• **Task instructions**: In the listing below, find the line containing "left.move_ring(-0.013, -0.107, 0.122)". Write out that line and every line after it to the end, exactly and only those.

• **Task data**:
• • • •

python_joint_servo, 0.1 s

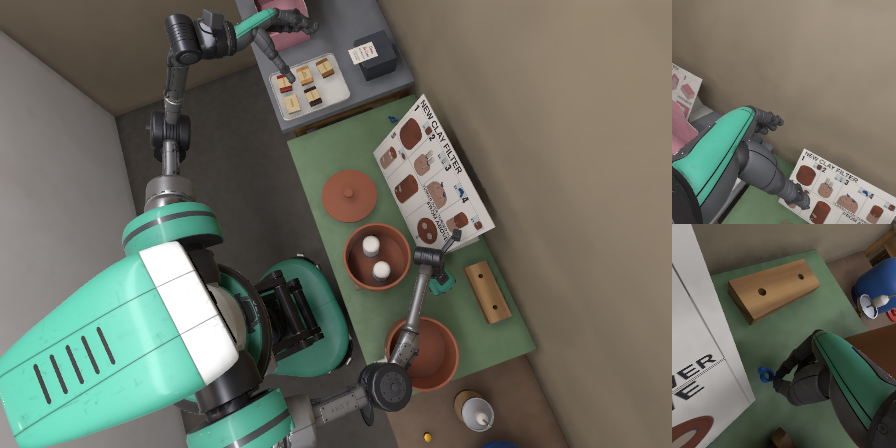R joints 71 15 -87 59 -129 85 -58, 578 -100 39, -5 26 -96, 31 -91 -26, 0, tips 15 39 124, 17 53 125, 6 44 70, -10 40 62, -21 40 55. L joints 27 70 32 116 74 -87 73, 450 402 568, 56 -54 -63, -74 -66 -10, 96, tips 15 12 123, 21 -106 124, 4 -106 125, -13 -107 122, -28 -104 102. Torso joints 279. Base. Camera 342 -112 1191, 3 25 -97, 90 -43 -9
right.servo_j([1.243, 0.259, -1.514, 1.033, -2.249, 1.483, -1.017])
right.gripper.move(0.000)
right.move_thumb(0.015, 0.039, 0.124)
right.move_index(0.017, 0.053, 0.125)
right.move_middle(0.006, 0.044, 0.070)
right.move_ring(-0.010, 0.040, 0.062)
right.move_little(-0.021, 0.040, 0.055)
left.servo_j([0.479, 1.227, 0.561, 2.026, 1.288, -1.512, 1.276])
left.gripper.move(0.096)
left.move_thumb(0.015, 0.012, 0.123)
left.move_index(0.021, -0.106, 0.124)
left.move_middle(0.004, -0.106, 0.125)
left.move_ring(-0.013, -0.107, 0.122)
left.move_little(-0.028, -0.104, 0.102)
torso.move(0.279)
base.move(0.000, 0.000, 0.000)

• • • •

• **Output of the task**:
left.move_ring(-0.013, -0.107, 0.122)
left.move_little(-0.028, -0.104, 0.102)
torso.move(0.279)
base.move(0.000, 0.000, 0.000)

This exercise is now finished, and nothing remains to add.